The suppressing kup2 mutations showed a similar (and slightly larger) maternal effect in backcrosses with shy3-1/kup2-1 (Figure 6B). Thus, when we fertilized kup2-x mutant pistils with shy3-1/kup2-1 pollen, hypocotyls of the resulting F1 plants were longer than those of shy3-1/kup2-1 mutant plants and similar to those of the corresponding kup2-x mutant plants. Conversely, when we fertilized shy3-1/kup2-1 pistils with kup2-x pollen, hypocotyls of the resulting F1 plants were shorter than those of the corresponding kup2-x plants and similar to those of shy3-1/kup2-1 plants. That is, for this phenotype, the kup2 mutations were largely recessive to shy3-1/kup2-1 as the paternal allele but largely dominant as the maternal allele. For leaf size, F1 plants from the two polarities of the cross appeared similar to each other.

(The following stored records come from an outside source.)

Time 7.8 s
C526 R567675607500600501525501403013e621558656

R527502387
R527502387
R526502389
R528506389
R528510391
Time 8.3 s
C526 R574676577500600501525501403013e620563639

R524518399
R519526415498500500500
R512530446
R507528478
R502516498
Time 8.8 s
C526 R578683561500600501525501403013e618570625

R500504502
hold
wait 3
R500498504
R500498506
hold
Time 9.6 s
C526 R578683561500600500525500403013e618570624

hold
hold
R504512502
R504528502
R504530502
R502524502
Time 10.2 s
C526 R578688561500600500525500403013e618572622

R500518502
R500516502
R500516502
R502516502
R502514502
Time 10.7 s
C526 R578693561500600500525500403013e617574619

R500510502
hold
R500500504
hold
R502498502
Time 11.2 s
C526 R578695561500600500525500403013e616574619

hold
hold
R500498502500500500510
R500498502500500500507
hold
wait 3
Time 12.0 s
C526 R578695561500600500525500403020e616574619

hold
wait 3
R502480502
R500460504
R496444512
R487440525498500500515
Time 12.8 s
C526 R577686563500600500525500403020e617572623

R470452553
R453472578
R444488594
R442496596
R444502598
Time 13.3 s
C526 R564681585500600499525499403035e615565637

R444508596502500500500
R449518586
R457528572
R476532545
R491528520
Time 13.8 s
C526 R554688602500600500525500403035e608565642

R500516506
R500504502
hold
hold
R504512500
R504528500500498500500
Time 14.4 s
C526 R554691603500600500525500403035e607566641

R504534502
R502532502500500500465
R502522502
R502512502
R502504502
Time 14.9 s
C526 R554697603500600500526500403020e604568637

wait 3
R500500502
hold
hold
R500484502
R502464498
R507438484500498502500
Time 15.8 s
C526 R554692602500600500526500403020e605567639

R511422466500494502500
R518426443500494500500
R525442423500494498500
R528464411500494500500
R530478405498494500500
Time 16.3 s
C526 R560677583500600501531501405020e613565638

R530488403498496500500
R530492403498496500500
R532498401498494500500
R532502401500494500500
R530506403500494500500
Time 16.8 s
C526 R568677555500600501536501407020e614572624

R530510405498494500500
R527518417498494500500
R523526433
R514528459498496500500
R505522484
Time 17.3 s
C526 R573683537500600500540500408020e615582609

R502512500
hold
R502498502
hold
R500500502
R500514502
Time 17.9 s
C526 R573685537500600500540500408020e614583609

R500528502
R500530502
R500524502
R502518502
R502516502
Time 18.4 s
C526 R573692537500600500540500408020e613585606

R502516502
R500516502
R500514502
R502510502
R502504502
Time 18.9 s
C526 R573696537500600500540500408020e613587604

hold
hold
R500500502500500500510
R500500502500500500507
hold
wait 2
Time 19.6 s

shy3-1/kup2-1 Mutation Does Not Eliminate K⁺ Transport

Our data suggest that shy3-1/kup2-1 is either a gain-of-function or a dominant negative allele. As shown in Figure 5C, the SHY3/KUP2 transcript was equally abundant in wild-type and shy3-1/kup2-1 mutant plants. Thus, the shy3-1/ kup2-1 mutation probably changes properties of the transporter protein rather than expression of the gene. The shy3-1/kup2-1 mutation introduces a positively charged amino acid near the external face of the 10th predicted transmembrane helix of SHY3/KUP2. To evaluate the effect of shy3-1/kup2-1 on SHY3/KUP2 K⁺ uptake activity, we compared the ability of wild-type and mutant cDNAs to rescue the growth of E. coli strain TK2463 cells in low-potassium medium. E. coli strain TK2463 carries mutations in trkD (=kup) and kdp K⁺ uptake systems and grows poorly in medium containing low potassium (Epstein et al., 1993). The SHY3/KUP2 cDNA clone was found previously to rescue the growth of this strain (Kim et al., 1998). Figures 7A and 7B show that TK2463 cells transformed with wild-type or shy3-1/kup2-1 mutant cDNAs grew at similar rates on low potassium medium, whereas control cells transformed with the vector grew more slowly. These bacterial strains carrying wild-type or shy3-1/kup2-1 mutant versions of the cDNA also grew at similar rates on plates containing a range of different K⁺ concentrations (5 to 80 mM) at several different pH values (6.6 to 8.1) and on low potassium medium in the presence of increasing amounts of Na⁺ (5 to 40 mM) (data not shown). These results indicate that SHY3/KUP2 protein carrying the shy3-1/kup2-1 mutation retains potassium transport activity.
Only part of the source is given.